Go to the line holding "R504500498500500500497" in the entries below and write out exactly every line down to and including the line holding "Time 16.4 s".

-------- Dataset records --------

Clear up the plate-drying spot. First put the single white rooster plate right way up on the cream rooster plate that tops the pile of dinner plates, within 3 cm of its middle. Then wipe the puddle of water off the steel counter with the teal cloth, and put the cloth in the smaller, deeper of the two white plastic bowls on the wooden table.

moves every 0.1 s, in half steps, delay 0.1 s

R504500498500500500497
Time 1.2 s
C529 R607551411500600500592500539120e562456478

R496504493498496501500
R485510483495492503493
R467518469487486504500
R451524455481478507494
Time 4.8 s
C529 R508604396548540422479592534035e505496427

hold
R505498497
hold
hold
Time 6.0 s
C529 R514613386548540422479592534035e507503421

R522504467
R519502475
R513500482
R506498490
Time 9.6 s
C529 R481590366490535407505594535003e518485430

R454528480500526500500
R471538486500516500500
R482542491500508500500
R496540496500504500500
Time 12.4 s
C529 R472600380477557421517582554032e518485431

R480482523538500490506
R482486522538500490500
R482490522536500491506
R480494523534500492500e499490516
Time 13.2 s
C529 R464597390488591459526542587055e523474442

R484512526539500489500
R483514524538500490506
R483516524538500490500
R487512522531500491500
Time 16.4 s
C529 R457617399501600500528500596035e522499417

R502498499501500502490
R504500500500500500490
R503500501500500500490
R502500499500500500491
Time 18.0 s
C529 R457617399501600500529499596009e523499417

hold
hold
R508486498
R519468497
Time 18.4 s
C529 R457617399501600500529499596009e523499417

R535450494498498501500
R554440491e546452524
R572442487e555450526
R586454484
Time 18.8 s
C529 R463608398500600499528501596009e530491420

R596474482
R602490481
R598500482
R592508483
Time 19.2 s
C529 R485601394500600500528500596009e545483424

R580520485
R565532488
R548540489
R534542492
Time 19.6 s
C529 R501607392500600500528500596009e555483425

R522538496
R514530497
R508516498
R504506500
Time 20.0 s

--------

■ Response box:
R504500498500500500497
Time 1.2 s
C529 R607551411500600500592500539120e562456478

R496504493498496501500
R485510483495492503493
R467518469487486504500
R451524455481478507494
Time 4.8 s
C529 R508604396548540422479592534035e505496427

hold
R505498497
hold
hold
Time 6.0 s
C529 R514613386548540422479592534035e507503421

R522504467
R519502475
R513500482
R506498490
Time 9.6 s
C529 R481590366490535407505594535003e518485430

R454528480500526500500
R471538486500516500500
R482542491500508500500
R496540496500504500500
Time 12.4 s
C529 R472600380477557421517582554032e518485431

R480482523538500490506
R482486522538500490500
R482490522536500491506
R480494523534500492500e499490516
Time 13.2 s
C529 R464597390488591459526542587055e523474442

R484512526539500489500
R483514524538500490506
R483516524538500490500
R487512522531500491500
Time 16.4 s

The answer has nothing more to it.